Choosing Jet Park Airport Hotel & Conference Centre as your venue is the first step in ensuring a successful conference.
When you host your conference with Jet Park, our experienced conference staff join your team to help your conference reach its full potential.
Kia Ora, my name is Joanne and I can offer advice on venues, catering, technical equipment, and logistics.
Kia Ora, my name is Jabez and I will be your first point of contact when planning your conference at Jet Park.
Kia Ora! I manage conferences and events to deliver a superb client experience
Kia Ora, my name is Manish and I will be in charge of the palate of your conference cuisine.
The herby, organic scent of a well-prepared pesto. The crunch of a coral wafer. The taste. At its best, art makes you feel something. Cuisine should do the same.
Veenal grew up in Sigatoka in the beautiful Fiji Islands, and it was there that he found his passion for cooking. He has been in the industry for 14 years. Veenal enjoys creating different types of dishes, tasting and refining menus with matched wines.
In Fiji, Veenal competed in a couple of culinary competitions in which he won; he then moved to New Zealand and worked in a few different hotels. However, working at Jet Park Hotel, Veenal states has been his greatest achievement; “If you are a chef, you always dream to become an Executive Chef.”
Veenal’s style of cooking is simple but full of flavour in the dish as a whole; “I believe it’s very important to give the customer the best dining experience, so they go home happy and feel it’s been excellent value for money.” His cooking techniques are in line with other chefs- he loves grilled foods, smokey flavours, and creating rustic dishes which is in demand currently.
Christian Morales brings a wealth of experience to his role as Sous Chef, having worked in the Hospitality industry for 15 years.
Originally from Chile in South America, Christian says he inherited his passion for food from his mother; "She is the best cook in the world" (as you should say so! - Ed). This is the reason why he was inspired to study cuisine and turn his passion for food into a career.
It is evident that Christian lives for cooking, as he states he loves to see that people are happy with his food (preparation) and wishes to one day travel around the world to learn about the traditional and inspirational dishes from all over the continents.
He also wants guests to know that Jet Park Hotel is the Best hotel in the area, and is proud of working with a great team of people.
Christian also loves to spend time with his family, tending to his garden and has a love of technology in games and movies.

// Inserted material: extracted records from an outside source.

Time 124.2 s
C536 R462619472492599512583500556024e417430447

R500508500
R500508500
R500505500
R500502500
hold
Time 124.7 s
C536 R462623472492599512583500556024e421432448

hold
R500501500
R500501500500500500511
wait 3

Sous Chef, Manish originally grew up in Mumbai, India and states that he used to cook at home from an early age. He was excited that it could become a career stating that he always wanted to be a pastry chef; “I’ve enjoyed working in a café environment, and I love A la Carte style cooking… Food is something you learn about every day- it’s so vast that you can always keep learning.”

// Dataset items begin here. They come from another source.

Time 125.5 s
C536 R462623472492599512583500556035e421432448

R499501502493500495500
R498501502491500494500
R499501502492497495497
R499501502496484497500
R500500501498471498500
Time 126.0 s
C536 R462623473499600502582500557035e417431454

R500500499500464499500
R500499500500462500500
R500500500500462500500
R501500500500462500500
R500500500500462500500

One of his highlights include becoming a Head Chef at 24 years of age at the café in Rotorua. Six years later in the hospitality industry, and Manish feels that working at Jet Park Hotel is great as he can learn something new from all the chefs; “We are a very multicultural team, so all have different ideas we can bounce off each other.”
When not at work, Manish enjoys being creative and doing D.I.Y. projects, such as making a $15 tall boy look ‘as new’. And given the choice of holiday destination- “I love Barcelona, and would love to visit- the name sounds so posh.”
Dominic is a talented addition to the Jet Park Hotel family, and has worked in hospitality for over 8 years with some impressive highlights along the way! Says Dominic; “Creating, coming up with new stuff that makes myself and others happy… my passion is to achieve perfection and the quest for perfection gives way to a quest for newness and the impulse to create.”
Dominic grew up in India and was introduced to the culinary world through his grandfather who cooked traditional Mangalorean food. Career highlights include working with the 1-star Michelin Restaurant, The Cliff (Singapore); working with celebrity chefs the likes of Rahul Akerkar, Yew Eng Tong and Alain Passard; working as a Pastry Chef with Restaurant Indigo- winning one of the Top 25 Restaurants in Asia- San Pellegrino Awards.
Joining the Jet Park Hotel family, Dominic feels the care and effort we provide make us stand out. On a personal note, leisure time is spent with family, researching and reading culinary books, admiring and being inspired by nature and, of course- dining out! An ideal holiday would be- “Vegas- Possibly hitting a jackpot there!”